FXConfig = Annotated[StructuredDataset, kwtypes(fcst_start=str, fcst_end=str, version=str)]
After the timeout we see an error similar to below show up in the console:
Copy code
Failed to check Catalog for previous results: unexpected artifactData: [o0] type: [structured_dataset_type:<columns:<name:"forecast_version" literal_type:<simple:STRING > > columns:<name:"fromCurrency" literal_type:<simple:STRING > > columns:<name:"toCurrency" literal_type:<simple:STRING > > columns:<name:"rate" literal_type:<simple:FLOAT > > columns:<name:"year_start_rate" literal_type:<simple:FLOAT > > > ] does not match any task output type: [structured_dataset_type:<columns:<name:"forecast_version" literal_type:<simple:STRING > > columns:<name:"fromCurrency" literal_type:<simple:STRING > > columns:<name:"toCurrency" literal_type:<simple:STRING > > columns:<name:"rate" literal_type:<simple:FLOAT > > columns:<name:"year_start_rate" literal_type:<simple:FLOAT > > format:"parquet" > ]
k
Cc @Yee
@Kevin Su
k
@Govind Raghu Which flytekit version are you using?
g
flytekit version is 1.1.1
a
@Govind Raghu Can you please add
@task
above
def struct_model_standalone
functions? Your error says:
Copy code
type: [structured_dataset_type ...  does not match any task output type.
My initial guess is that this is expecting some output from a task. So adding
@task
might help. Also can you please run
df.dtypes
on your dataset and share that output? I would like to see if the dataset has a consistent datatype on all rows of every column.
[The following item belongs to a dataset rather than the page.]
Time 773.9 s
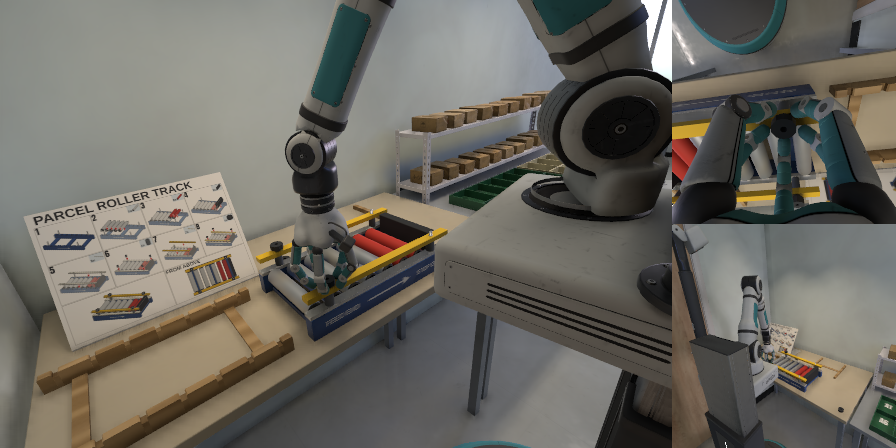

I am also thinking about the `> format:"parquet" >`` in the error message but we can dig in that after your initial tests.
d
we've tried this @Alireza but this failure is at execution time (not registration) and we have this pattern elsewhere and it appears to be directly related to structured datasets as flyteschemas work fine
struct_model_standalone
returns an actual flyte task, we use this pattern to share common workflow dags without the runtime overhead of actually using a subworkflow
a
@Dylan Wilder have you tried to delete the
struct_model_standalone
? i.e., to use the
Copy code
@workflow
def struct_model_onemodel(version_id: str) -> OutputSchema:
    forecast_config = get_assumption(
            version_id=version_id
    )
    return struct_task(forecast_config=forecast_config)
If yes, did you see the same error?
g
yes...I tried after removing _standalone method too..but it still resulted in the same issue.
a
I see. Thank you for the quick check. In our doc the template looks like this: https://docs.flyte.org/projects/cookbook/en/latest/auto/core/type_system/structured_dataset.html#structured-dataset
Copy code
@task
def get_subset_df(
    df: Annotated[StructuredDataset, subset_cols]
) -> Annotated[StructuredDataset, subset_cols]:
    df = df.open(pd.DataFrame).all()
    df = pd.concat([df, pd.DataFrame([[30]], columns=["Age"])])
    # On specifying BigQuery uri for StructuredDataset, flytekit writes a pandas dataframe to a BigQuery table
    return StructuredDataset(dataframe=df)
I am still trying to see the possible differences. Can you please reorganize your first task to look like the above and see if getting same error?
k
@Dylan Wilder I ran your example in flytekit v1.2.0b1, but that’s working for me. Do you have any other workflows that can produce the same error? The root cause is that format is different between input type and expected type here.
Copy code
[structured_dataset_type:<columns:<name:"forecast_version" literal_type:<simple:STRING > > columns:<name:"fromCurrency" literal_type:<simple:STRING > > columns:<name:"toCurrency" literal_type:<simple:STRING > > columns:<name:"rate" literal_type:<simple:FLOAT > > columns:<name:"year_start_rate" literal_type:<simple:FLOAT > > > ] does not match any task output type: [structured_dataset_type:<columns:<name:"forecast_version" literal_type:<simple:STRING > > columns:<name:"fromCurrency" literal_type:<simple:STRING > > columns:<name:"toCurrency" literal_type:<simple:STRING > > columns:<name:"rate" literal_type:<simple:FLOAT > > columns:<name:"year_start_rate" literal_type:<simple:FLOAT > > format:"parquet" > ]
Here is the workflow I executed
Copy code
from typing import Annotated

import pandas as pd
from flytekit import task, workflow, StructuredDataset, kwtypes


OutputSchema = Annotated[StructuredDataset,
    kwtypes(
        name=str,
        age=int
    )
]

FXConfig = Annotated[StructuredDataset, kwtypes(fcst_start=str, fcst_end=str, version=str)]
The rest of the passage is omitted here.